Он лёг на спину, положив подушку под голову, и она, не дожидаясь приглашения, сама устроилась рядом — прижалась спиной к его боку, и её голова оказалась на его плече, а ноги, вытянутые вдоль его ног, чуть согнулись в коленях, и в этой позе, такой простой, такой естественной, не было ни стеснения, ни той механической покорности, которая была в ней в первые дни, — было только удобство, только привыкание, только медленное, но неуклонное возвращение к той жизни, где прикосновения не причиняют боли.
Он поднял книгу — переложив её в правую руку, чтобы она могла видеть страницы, — и его рука, сильная, уверенная, держала том, и книга больше не дрожала, не ходила ходуном, не плясала перед глазами, и это было странное облегчение — не физическое, не моральное, а то, которое бывает, когда понимаешь, что тебе не нужно делать всё одной, что кто-то может взять на себя ту часть, с которой ты не справляешься.
Она подвинулась ближе — настолько, что почувствовала тепло его тела через ткань футболки, и её рука, та, что была ближе к нему, медленно, почти неосознанно, обвила его руку, ту самую, которая держала книгу, и её пальцы — всё ещё дрожащие, всё ещё холодные — легли на его предплечье, не сжимая, просто касаясь, как будто она искала опору, как будто ей нужно было чувствовать, что он здесь, что он не исчез, что он держит книгу не только для того, чтобы ей было удобно читать, но и для того, чтобы она могла прикоснуться к нему, не стесняясь, не боясь, не думая о том, правильно это или нет.
Он не сказал ни слова. Не пошевелился.

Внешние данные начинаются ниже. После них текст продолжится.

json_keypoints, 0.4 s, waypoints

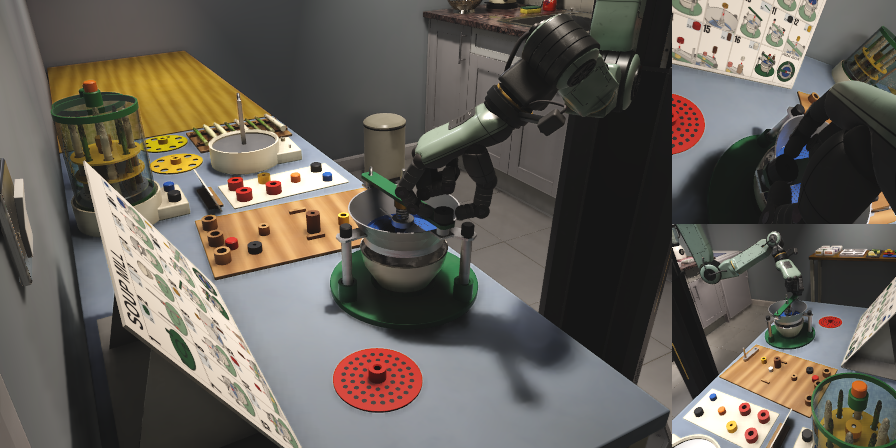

Только чуть повернул книгу, чтобы свет из окна, пробивающийся сквозь шторы, падал на страницы, и она, уткнувшись щекой в его плечо, начала читать — медленно, спотыкаясь на каждом абзаце, но читая, и её дыхание, такое ровное, такое спокойное, смешивалось с его дыханием, и в этой тишине, нарушаемой только шелестом страниц, которые иногда даже не нужно было переворачивать, потому что он делал это сам, чувствуя, когда она заканчивает страницу, и его палец, большой, сильный, перелистывал бумагу с той особенной, почти невесомой лёгкостью, которая была неожиданной для таких грубых рук.
Они читали так долго — минут двадцать, тридцать, может быть, час, она не знала, потому что время потеряло смысл, растворилось в этом пространстве, в этом тепле, в этом молчаливом, почти ритуальном действии, которое было важнее любых слов, любых обещаний, любых признаний, и когда к концу дня глаза начали слипаться, а строки — расплываться, она не сопротивлялась сну, не боялась, что кошмары вернутся, потому что его рука, державшая книгу, была рядом, и его пальцы, большие, сильные, иногда, когда она слишком долго смотрела на одну строку, не в силах прочитать её, касались её волос, и это прикосновение, такое лёгкое, почти невесомое, было для неё важнее любого снотворного, любого лекарства, любой терапии.
Она закрыла глаза, и книга, которую он продолжал держать, осталась открытой на той же странице, и он, почувствовав, что она уснула, не стал её будить, не стал закрывать книгу, не стал перекладывать её на кровать — он просто продолжал сидеть неподвижно, держа книгу в руке, и смотрел на неё сверху вниз, и в его глазах, серых, с багровыми искрами, которые теперь, в полумраке спальни, казались почти чёрными, было столько всего, что, наверное, не поместилось бы в тысячелетия, но он ничего не сказал, потому что слова были не нужны.
Она спала. Он ждал. И в этом ожидании, в этом молчании, в этой простой, ежедневной рутине было то, что называлось жизнью — не героической, не эпической, не полной приключений и битв, а просто жизнью, такой, какая она есть, такой, какая она может быть, когда два человека, пережившие ад, находят друг друга и учатся быть рядом, не требуя ничего, кроме этого присутствия, этого тепла, этого молчаливого, но такого важного «я здесь, я не ушёл, я не брошу».